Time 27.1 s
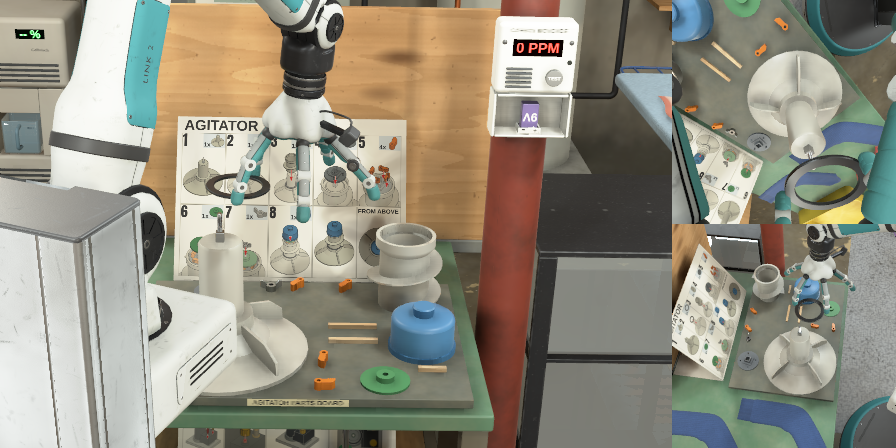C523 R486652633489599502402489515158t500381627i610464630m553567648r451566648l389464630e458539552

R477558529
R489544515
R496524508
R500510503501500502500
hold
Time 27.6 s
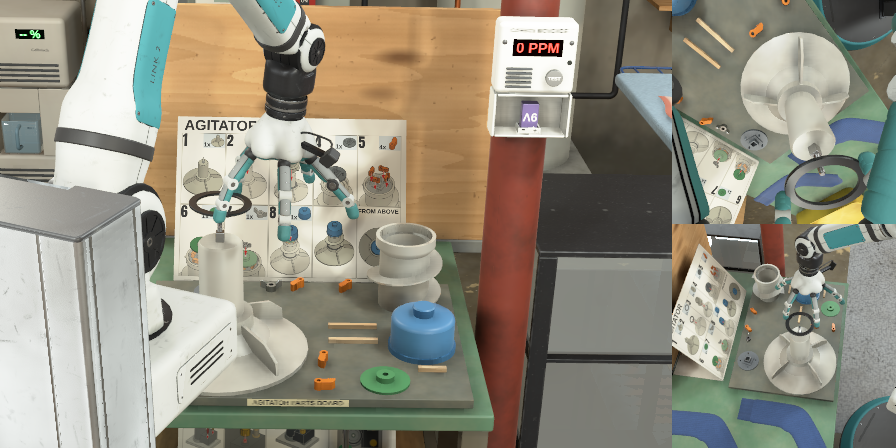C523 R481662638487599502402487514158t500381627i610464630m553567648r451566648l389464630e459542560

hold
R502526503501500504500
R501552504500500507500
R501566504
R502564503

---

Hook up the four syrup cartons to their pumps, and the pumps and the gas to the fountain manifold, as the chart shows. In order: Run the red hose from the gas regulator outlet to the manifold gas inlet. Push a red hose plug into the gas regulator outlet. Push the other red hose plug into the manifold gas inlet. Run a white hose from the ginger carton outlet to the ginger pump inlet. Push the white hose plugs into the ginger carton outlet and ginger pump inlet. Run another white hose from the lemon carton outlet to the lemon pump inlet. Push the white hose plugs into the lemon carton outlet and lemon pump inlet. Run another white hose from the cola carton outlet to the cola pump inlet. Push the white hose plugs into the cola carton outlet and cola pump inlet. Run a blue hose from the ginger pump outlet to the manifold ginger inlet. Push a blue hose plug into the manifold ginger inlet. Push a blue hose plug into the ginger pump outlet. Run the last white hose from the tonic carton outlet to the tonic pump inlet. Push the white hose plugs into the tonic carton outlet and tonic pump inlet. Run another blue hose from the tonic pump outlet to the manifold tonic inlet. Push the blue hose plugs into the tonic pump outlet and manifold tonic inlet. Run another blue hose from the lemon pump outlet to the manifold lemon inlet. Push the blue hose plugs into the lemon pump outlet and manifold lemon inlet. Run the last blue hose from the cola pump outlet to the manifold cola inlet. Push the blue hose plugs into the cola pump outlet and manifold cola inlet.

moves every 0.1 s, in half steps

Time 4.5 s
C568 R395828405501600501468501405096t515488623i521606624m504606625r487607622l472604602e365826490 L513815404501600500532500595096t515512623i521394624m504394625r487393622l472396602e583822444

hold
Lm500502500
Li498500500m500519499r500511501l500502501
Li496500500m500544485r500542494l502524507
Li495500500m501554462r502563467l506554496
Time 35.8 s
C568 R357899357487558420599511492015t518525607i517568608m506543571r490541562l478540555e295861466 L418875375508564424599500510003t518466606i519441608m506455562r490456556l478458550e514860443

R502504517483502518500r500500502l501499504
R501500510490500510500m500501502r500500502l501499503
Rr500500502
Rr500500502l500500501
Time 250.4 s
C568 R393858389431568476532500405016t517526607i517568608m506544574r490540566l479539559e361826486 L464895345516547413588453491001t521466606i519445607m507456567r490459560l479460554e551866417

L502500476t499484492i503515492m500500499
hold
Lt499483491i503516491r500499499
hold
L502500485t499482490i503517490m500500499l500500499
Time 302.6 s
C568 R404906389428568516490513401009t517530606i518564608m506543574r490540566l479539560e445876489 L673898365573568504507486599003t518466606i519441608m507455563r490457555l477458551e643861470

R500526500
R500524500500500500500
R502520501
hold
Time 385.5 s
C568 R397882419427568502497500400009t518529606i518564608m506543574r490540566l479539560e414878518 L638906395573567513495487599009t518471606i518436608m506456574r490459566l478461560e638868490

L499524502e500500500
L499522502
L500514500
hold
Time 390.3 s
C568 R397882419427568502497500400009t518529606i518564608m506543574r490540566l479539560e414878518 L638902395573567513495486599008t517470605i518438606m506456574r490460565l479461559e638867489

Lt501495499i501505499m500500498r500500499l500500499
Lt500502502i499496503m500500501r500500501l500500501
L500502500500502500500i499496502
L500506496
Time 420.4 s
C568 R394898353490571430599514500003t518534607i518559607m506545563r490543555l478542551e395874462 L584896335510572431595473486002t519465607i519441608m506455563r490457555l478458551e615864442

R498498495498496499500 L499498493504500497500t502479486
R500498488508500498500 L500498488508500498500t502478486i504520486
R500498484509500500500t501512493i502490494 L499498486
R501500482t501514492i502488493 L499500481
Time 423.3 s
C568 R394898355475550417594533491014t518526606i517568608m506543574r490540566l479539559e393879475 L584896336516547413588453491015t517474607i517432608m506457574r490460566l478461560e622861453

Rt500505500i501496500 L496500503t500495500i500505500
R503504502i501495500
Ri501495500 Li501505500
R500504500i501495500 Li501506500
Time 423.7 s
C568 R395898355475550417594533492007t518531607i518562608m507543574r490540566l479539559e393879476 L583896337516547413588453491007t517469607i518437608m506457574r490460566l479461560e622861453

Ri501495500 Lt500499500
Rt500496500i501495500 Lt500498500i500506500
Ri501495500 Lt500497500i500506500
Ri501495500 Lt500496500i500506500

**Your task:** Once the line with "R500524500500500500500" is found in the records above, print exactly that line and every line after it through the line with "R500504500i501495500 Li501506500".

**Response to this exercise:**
R500524500500500500500
R502520501
hold
Time 385.5 s
C568 R397882419427568502497500400009t518529606i518564608m506543574r490540566l479539560e414878518 L638906395573567513495487599009t518471606i518436608m506456574r490459566l478461560e638868490

L499524502e500500500
L499522502
L500514500
hold
Time 390.3 s
C568 R397882419427568502497500400009t518529606i518564608m506543574r490540566l479539560e414878518 L638902395573567513495486599008t517470605i518438606m506456574r490460565l479461559e638867489

Lt501495499i501505499m500500498r500500499l500500499
Lt500502502i499496503m500500501r500500501l500500501
L500502500500502500500i499496502
L500506496
Time 420.4 s
C568 R394898353490571430599514500003t518534607i518559607m506545563r490543555l478542551e395874462 L584896335510572431595473486002t519465607i519441608m506455563r490457555l478458551e615864442

R498498495498496499500 L499498493504500497500t502479486
R500498488508500498500 L500498488508500498500t502478486i504520486
R500498484509500500500t501512493i502490494 L499498486
R501500482t501514492i502488493 L499500481
Time 423.3 s
C568 R394898355475550417594533491014t518526606i517568608m506543574r490540566l479539559e393879475 L584896336516547413588453491015t517474607i517432608m506457574r490460566l478461560e622861453

Rt500505500i501496500 L496500503t500495500i500505500
R503504502i501495500
Ri501495500 Li501505500
R500504500i501495500 Li501506500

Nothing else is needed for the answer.